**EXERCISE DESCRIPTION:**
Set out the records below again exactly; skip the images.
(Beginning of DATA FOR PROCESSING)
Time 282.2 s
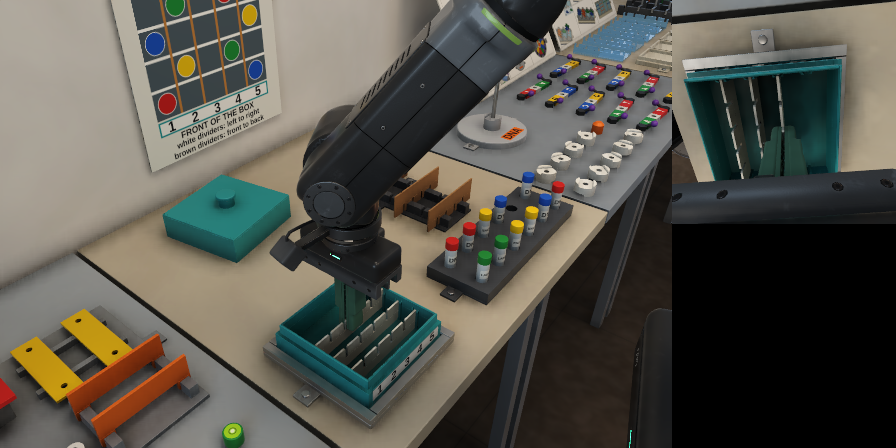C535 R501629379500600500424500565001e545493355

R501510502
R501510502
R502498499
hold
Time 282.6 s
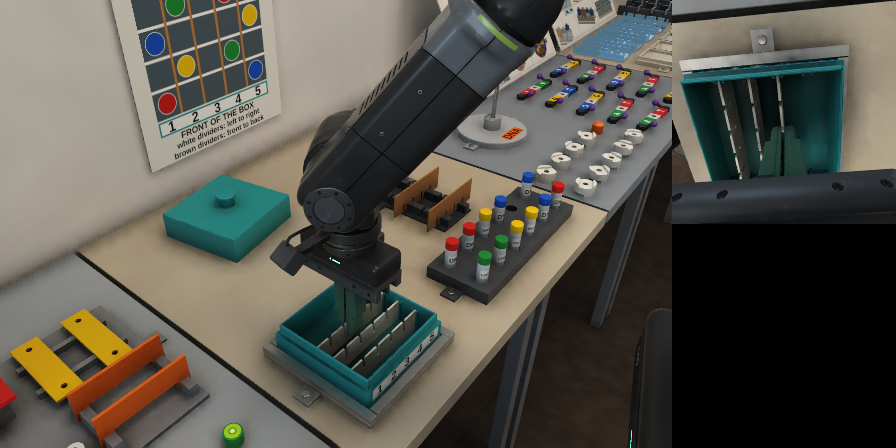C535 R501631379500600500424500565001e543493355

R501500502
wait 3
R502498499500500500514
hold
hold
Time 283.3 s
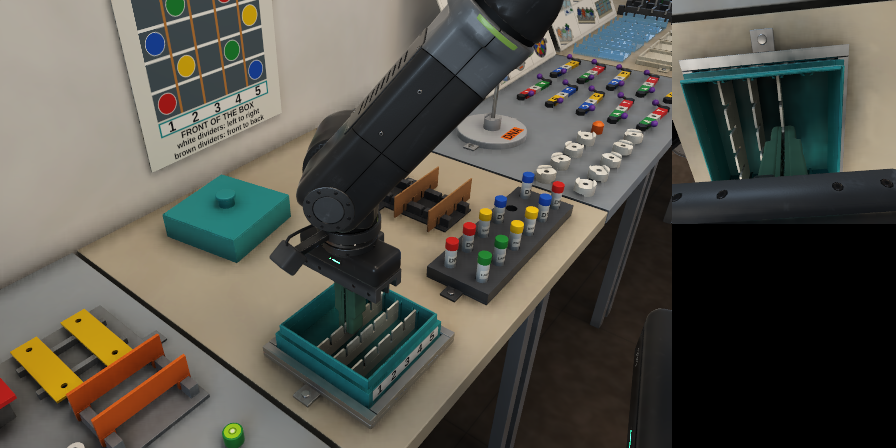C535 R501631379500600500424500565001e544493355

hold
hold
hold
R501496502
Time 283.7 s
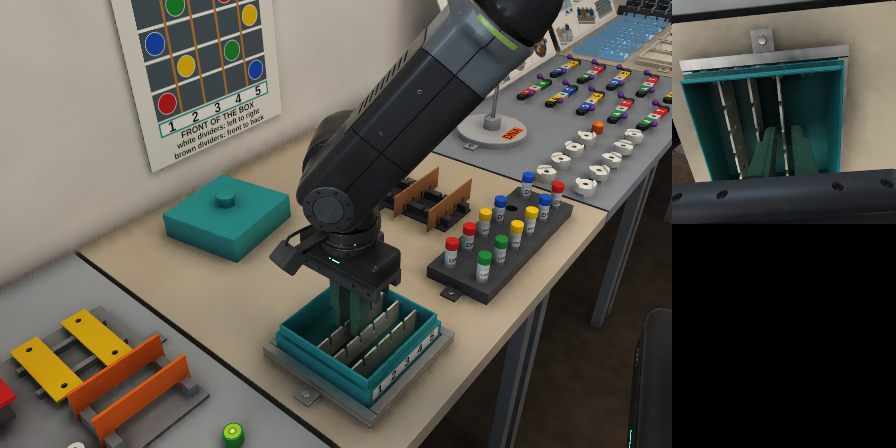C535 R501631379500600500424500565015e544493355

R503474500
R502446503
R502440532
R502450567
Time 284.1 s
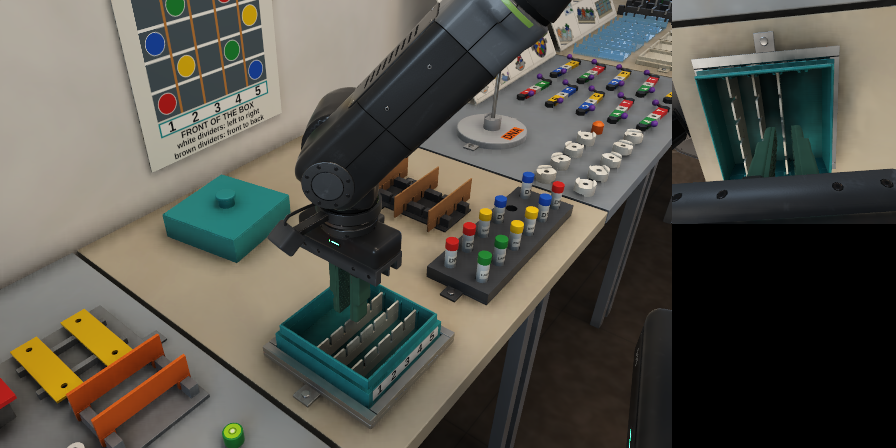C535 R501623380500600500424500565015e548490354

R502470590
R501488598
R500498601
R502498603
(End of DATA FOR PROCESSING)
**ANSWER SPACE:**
Time 282.2 s
C535 R501629379500600500424500565001e545493355

R501510502
R501510502
R502498499
hold
Time 282.6 s
C535 R501631379500600500424500565001e543493355

R501500502
wait 3
R502498499500500500514
hold
hold
Time 283.3 s
C535 R501631379500600500424500565001e544493355

hold
hold
hold
R501496502
Time 283.7 s
C535 R501631379500600500424500565015e544493355

R503474500
R502446503
R502440532
R502450567
Time 284.1 s
C535 R501623380500600500424500565015e548490354

R502470590
R501488598
R500498601
R502498603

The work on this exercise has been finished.